I think you're setting yourself up for off-by-one bugs by going against the grain like that. Your functions are one-based. The rest of the D world, including the standard library, is zero-based. You're bound to forget to account for the difference.

But it's your code, and you can do whatever you want, of course. Just looked like it might be a mistake.
July 13, 2021
On Tuesday, 13 July 2021 at 05:26:56 UTC, Ali Çehreli wrote:

> Cumbersome because one has to make sure existing casts are correct after changing a type.

ACK.

> Harmful because it bypasses the compiler's type checking.

Hmmm ... I'll be reconsidering my cast usage approach then.
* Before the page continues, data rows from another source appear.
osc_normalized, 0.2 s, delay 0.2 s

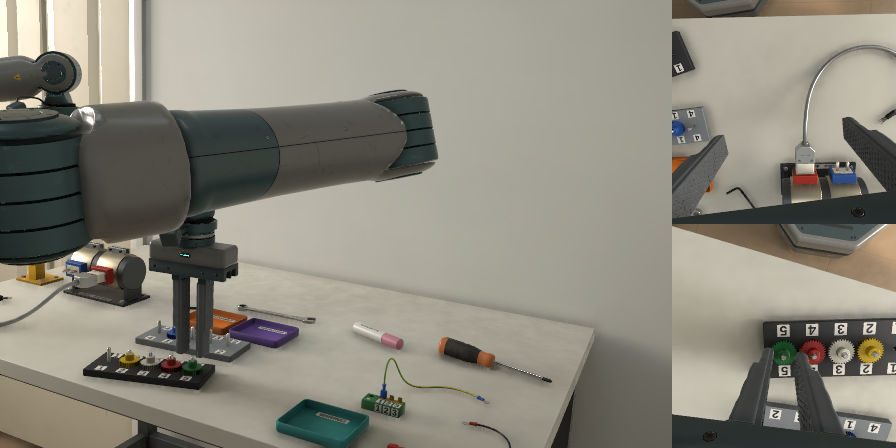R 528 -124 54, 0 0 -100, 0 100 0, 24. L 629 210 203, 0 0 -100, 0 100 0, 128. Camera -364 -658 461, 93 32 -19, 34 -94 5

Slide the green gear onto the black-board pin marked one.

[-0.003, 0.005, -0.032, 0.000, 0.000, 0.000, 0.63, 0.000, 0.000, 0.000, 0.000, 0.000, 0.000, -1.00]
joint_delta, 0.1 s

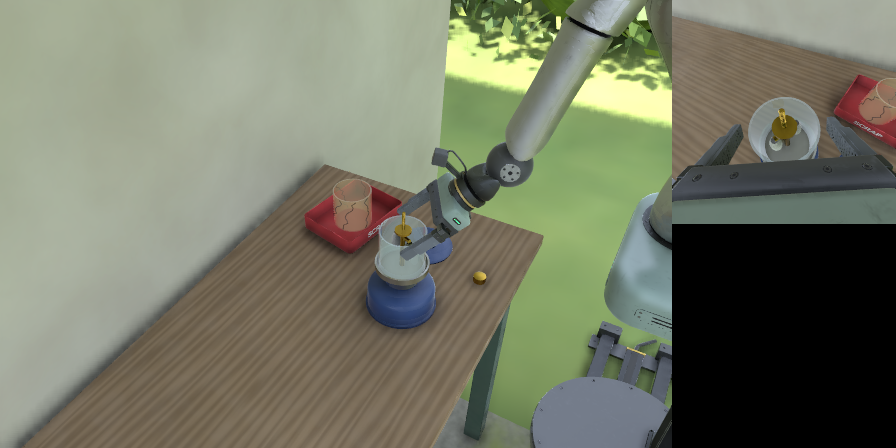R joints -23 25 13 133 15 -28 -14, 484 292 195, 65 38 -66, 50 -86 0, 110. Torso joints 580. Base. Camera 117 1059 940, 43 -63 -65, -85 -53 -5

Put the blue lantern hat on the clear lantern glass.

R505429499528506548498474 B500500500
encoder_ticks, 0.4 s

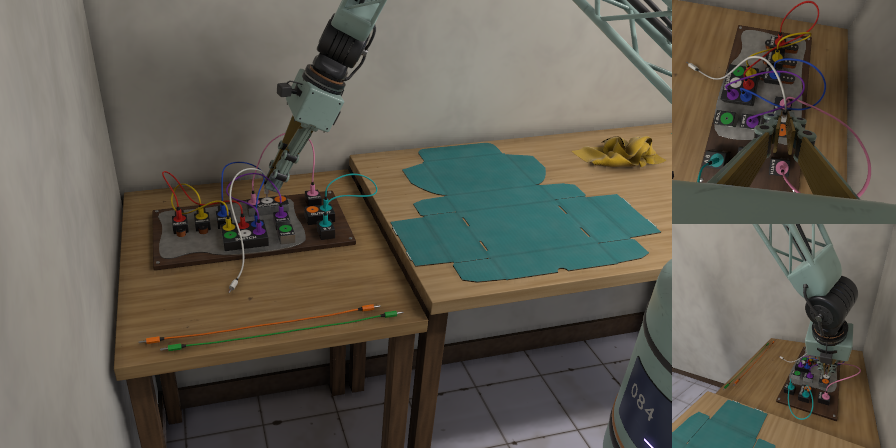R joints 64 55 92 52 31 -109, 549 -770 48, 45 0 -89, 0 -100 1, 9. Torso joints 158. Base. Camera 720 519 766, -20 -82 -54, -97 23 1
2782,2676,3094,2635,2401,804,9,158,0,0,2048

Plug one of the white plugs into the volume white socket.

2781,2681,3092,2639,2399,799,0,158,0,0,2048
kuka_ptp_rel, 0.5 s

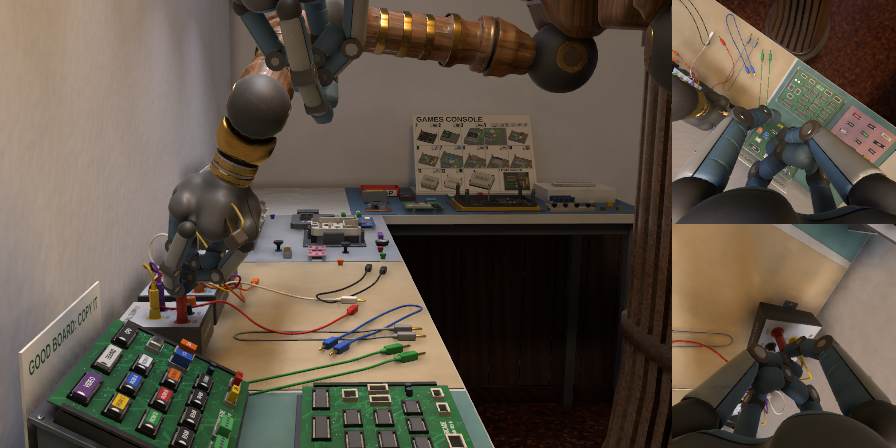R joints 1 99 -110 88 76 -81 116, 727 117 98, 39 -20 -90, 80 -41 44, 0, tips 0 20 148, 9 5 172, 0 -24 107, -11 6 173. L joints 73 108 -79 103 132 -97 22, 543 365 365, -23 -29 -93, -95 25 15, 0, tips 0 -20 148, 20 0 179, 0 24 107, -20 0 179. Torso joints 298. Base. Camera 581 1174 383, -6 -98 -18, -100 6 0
> >> For example, if we change the parameter from 'int' to
> 'long', the cast
> >> in the function body is a bug to be chased and fixed:
> >>
> >> // Used to be 'int arg'
> >> void foo(long arg) {
> >>   // ...
> >>   auto a = cast(int)arg;  // BUG?
> >>   // ...
> >> }
> >
> > nope, I'll never do such a downcast
>
> The point was, nobody did a downcast in that code. The original parameter was 'int' so cast(int) was "correct" initially. Then somebody charnged the parameter to "long" and the cast became potentially harmful.

ACK.

> > UNLESS I previously tested with if
> > () {} for proper int range; I use cast a lot, but this is
> mainly because
> > I am used to strongly-typed languages etc etc,
>
> Hm. I am used to strongly-typed languages as well and that's exactly why I *avoid* casts as much as possible. :)
>
> > for example if for
> > whatever reason I have to:
> >
> > ushort a = 250;
> > ubyte b = cast(ubyte) a;
> >
> > I'll do:
> >
> > ushort a = 250;
> > ubyte b = cast(ubyte) 0; /// redundant of course; but we
> don't have
>
> We have a different way of looking at this. :) My first preference would be:
>
>  ubyte b;
>
> This alternative has less typing than your method and is easier to change the code because 'ubyte' appears only in one place. (DRY principle.)
>
>   auto b = ubyte(0);
>
> Another alternative:
>
>   auto b = ubyte.init;

ACK. I'll be revisiting the whole matter. I just re-read your http://ddili.org/ders/d.en/cast.html chapter. I did not have a clear understanding between the difference of to!(...) and cast() for example; and, re-reading integer promotion and arithmetic conversions refreshed my knowledge at this point.

> Ali


July 13, 2021
On Tuesday, 13 July 2021 at 05:37:49 UTC, ag0aep6g wrote:
> On 13.07.21 03:03, someone wrote:
>> On Monday, 12 July 2021 at 23:28:29 UTC, ag0aep6g wrote:
> [...]
>>> I'm not sure where we stand with `in`
>> 
>> You mean *we* = D developers ?
>
> Yes. Let me rephrase and elaborate: I'm not sure what the current status of `in` is. It used to mean `const scope`. But DIP1000 changes the effects of `scope` and there was some discussion about its relation to `in`.
>
> Checking the spec, it says that `in` simply means `const` unless you use `-preview=in`. The preview switch makes it `const scope` again, but that's not all. There's also something about passing by reference.
>
> https://dlang.org/spec/function.html#in-params

ACK. So for the time being I'll be reverting all my input parameters to const (unless ref or out of course) and when the whole in DIP matter resolves (one way or the other) I'll revert them (or not) accordingly. Parameters declared in read more naturally (and akin to out) than const but is form not function what I need to get right right now.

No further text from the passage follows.